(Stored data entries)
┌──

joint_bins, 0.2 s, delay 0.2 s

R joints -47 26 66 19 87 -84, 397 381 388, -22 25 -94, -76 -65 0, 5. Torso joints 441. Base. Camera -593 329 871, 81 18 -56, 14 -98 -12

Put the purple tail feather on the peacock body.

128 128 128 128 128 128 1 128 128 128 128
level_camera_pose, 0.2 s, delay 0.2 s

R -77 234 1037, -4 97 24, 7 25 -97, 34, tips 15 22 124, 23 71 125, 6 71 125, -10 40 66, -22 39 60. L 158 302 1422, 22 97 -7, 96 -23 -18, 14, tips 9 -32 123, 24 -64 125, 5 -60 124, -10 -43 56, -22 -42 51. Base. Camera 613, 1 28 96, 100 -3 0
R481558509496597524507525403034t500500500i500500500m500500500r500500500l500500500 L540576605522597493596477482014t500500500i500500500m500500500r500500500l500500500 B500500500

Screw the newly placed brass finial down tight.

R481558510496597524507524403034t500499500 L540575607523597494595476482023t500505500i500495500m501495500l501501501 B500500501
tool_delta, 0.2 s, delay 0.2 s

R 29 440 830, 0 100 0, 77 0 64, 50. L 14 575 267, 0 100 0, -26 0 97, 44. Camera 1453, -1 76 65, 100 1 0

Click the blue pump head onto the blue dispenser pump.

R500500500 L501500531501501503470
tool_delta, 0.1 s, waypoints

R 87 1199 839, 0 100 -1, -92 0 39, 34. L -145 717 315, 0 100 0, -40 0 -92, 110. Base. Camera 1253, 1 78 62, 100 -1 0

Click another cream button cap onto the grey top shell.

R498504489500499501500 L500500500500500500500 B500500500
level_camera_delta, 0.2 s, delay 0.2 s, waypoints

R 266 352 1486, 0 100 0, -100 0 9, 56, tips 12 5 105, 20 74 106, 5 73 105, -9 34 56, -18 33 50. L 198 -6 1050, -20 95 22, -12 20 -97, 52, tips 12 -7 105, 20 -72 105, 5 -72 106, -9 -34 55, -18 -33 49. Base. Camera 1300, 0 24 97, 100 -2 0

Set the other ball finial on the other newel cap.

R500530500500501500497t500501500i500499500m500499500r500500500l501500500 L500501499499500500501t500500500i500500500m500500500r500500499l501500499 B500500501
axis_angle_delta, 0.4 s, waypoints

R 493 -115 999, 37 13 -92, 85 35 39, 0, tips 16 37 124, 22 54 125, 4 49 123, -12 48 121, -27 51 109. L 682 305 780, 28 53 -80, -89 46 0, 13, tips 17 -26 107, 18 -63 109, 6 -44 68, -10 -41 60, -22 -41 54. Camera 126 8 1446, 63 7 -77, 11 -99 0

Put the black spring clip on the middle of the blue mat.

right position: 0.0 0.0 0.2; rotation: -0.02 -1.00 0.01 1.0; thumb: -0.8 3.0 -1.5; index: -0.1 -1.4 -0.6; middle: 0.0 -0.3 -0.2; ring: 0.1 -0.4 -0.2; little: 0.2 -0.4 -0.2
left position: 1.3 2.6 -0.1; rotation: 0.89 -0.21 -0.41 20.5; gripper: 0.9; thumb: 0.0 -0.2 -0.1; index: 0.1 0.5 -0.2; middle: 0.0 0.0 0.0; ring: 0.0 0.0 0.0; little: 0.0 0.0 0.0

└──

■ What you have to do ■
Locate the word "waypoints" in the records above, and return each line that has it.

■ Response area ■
tool_delta, 0.1 s, waypoints
level_camera_delta, 0.2 s, delay 0.2 s, waypoints
axis_angle_delta, 0.4 s, waypoints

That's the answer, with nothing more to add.